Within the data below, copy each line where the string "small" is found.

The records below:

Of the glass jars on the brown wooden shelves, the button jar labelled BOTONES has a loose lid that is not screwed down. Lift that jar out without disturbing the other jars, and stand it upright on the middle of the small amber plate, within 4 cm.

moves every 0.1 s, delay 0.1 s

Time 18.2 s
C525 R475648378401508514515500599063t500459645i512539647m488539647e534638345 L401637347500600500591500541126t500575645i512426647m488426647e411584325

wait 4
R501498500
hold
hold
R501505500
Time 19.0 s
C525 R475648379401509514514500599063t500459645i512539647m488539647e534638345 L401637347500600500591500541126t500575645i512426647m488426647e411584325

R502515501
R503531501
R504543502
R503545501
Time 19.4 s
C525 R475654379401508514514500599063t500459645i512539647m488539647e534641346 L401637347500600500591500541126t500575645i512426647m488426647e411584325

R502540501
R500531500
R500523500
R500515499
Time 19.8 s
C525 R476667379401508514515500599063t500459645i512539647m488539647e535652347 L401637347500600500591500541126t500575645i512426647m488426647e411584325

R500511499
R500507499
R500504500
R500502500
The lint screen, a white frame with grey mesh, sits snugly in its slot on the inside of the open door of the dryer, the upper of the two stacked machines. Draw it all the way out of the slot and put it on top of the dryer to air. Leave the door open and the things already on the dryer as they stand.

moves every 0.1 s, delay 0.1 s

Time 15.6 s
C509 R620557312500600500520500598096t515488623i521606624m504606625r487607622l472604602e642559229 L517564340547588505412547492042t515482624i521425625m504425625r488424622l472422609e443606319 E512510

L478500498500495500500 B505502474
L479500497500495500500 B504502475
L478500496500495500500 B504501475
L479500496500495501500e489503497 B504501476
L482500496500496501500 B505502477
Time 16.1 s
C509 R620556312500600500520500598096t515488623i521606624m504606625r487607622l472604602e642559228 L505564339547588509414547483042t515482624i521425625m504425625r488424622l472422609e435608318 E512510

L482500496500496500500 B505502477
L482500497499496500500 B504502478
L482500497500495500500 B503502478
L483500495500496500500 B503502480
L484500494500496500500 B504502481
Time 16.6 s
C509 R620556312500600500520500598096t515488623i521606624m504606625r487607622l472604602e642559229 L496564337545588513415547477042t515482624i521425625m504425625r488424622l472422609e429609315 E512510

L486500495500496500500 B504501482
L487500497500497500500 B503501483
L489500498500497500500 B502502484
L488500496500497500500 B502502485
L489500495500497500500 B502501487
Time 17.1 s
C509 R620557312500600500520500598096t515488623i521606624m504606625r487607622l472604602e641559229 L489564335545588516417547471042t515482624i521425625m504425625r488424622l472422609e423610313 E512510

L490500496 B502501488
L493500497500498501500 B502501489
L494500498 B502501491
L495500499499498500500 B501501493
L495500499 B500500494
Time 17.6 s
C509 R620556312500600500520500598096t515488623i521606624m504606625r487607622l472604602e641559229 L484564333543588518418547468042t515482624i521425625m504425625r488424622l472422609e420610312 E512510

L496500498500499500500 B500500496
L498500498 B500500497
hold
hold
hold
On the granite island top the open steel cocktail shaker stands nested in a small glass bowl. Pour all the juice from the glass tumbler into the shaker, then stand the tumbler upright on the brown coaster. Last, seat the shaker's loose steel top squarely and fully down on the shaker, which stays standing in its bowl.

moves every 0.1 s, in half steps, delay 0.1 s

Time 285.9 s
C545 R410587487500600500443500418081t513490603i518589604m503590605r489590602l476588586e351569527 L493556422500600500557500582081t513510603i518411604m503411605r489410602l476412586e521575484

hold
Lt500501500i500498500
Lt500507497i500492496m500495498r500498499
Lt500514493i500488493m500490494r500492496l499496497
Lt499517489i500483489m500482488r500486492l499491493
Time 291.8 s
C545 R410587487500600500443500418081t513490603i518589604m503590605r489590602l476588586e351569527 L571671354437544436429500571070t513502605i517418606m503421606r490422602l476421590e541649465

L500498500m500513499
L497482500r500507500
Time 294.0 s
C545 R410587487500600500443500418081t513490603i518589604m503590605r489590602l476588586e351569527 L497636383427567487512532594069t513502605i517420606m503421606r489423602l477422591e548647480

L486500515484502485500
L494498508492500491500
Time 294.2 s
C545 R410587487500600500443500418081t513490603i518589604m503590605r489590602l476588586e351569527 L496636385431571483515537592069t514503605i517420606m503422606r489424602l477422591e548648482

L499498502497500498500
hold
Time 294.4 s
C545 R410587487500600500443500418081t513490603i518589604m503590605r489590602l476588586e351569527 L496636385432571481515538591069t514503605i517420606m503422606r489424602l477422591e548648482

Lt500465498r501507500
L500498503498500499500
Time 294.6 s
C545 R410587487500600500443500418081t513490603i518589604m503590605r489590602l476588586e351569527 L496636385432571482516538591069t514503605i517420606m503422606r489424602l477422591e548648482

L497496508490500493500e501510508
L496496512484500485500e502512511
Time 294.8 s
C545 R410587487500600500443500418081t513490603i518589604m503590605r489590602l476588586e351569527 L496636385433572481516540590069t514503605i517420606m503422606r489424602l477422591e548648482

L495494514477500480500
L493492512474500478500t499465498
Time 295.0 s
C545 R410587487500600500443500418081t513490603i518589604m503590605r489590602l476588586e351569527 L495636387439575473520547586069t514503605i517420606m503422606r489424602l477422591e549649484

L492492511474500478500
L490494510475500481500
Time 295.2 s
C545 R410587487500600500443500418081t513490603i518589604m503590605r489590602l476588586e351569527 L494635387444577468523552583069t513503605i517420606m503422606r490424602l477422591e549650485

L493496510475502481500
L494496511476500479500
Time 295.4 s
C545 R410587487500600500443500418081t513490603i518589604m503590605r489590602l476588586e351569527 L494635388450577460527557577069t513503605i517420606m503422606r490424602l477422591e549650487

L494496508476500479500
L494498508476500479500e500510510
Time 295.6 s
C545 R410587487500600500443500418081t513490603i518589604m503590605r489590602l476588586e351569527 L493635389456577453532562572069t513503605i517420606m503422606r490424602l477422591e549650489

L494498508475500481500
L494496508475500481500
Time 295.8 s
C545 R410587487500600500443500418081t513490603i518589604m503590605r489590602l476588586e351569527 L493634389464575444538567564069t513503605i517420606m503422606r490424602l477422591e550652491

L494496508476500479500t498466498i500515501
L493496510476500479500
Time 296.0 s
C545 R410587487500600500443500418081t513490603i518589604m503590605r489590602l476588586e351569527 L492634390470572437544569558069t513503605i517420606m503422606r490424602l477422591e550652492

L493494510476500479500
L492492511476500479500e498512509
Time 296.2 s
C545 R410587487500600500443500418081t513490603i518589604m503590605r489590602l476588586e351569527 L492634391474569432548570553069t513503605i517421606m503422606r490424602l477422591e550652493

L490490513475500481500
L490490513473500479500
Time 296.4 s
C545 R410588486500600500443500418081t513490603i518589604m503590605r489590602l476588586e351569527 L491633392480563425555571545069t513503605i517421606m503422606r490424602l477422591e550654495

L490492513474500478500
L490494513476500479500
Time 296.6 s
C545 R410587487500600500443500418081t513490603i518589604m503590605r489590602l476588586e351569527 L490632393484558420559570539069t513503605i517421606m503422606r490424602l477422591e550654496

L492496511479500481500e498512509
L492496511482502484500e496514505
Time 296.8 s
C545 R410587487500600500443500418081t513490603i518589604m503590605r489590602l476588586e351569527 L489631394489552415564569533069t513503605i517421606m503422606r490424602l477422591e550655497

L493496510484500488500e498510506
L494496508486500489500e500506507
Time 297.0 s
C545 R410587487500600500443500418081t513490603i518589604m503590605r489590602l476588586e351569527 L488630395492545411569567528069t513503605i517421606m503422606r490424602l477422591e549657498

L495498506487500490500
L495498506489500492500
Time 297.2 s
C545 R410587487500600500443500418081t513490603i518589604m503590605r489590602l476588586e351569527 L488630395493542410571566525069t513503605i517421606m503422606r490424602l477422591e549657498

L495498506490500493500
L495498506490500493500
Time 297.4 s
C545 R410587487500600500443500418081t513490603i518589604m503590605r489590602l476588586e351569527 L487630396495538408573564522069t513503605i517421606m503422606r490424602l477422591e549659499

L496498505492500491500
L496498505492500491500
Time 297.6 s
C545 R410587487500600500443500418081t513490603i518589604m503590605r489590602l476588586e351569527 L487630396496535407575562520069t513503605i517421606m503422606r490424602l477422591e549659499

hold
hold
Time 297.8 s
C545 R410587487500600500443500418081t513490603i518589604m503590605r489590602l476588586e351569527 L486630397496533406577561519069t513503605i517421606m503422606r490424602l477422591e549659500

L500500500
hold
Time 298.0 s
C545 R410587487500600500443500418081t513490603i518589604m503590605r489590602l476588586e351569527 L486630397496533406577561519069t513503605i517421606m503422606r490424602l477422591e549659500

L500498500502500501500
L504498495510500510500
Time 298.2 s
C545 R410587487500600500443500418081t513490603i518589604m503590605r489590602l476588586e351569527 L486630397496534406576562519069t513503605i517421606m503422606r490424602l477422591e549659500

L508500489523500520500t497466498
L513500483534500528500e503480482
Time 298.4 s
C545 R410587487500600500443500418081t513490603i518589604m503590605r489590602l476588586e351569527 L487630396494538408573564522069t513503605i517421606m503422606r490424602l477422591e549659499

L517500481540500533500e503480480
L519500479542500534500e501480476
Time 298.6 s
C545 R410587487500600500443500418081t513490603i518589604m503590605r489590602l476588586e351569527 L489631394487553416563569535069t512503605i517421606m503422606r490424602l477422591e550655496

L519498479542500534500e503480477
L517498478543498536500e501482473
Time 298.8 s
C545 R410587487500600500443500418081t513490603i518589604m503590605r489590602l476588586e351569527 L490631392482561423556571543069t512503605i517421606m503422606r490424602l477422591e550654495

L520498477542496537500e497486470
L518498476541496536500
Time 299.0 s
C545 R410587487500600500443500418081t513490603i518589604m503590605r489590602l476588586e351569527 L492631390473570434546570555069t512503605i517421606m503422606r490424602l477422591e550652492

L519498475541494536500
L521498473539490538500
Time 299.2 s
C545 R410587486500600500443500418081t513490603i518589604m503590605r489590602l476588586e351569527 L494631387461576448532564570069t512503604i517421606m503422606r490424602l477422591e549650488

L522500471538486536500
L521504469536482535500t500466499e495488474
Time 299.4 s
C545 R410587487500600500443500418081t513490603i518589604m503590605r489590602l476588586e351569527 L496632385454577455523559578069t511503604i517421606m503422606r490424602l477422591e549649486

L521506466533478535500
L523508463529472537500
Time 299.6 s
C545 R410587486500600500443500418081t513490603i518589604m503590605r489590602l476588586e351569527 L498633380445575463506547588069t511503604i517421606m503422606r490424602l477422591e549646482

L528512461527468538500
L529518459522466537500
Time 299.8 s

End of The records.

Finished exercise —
Of the glass jars on the brown wooden shelves, the button jar labelled BOTONES has a loose lid that is not screwed down. Lift that jar out without disturbing the other jars, and stand it upright on the middle of the small amber plate, within 4 cm.
On the granite island top the open steel cocktail shaker stands nested in a small glass bowl. Pour all the juice from the glass tumbler into the shaker, then stand the tumbler upright on the brown coaster. Last, seat the shaker's loose steel top squarely and fully down on the shaker, which stays standing in its bowl.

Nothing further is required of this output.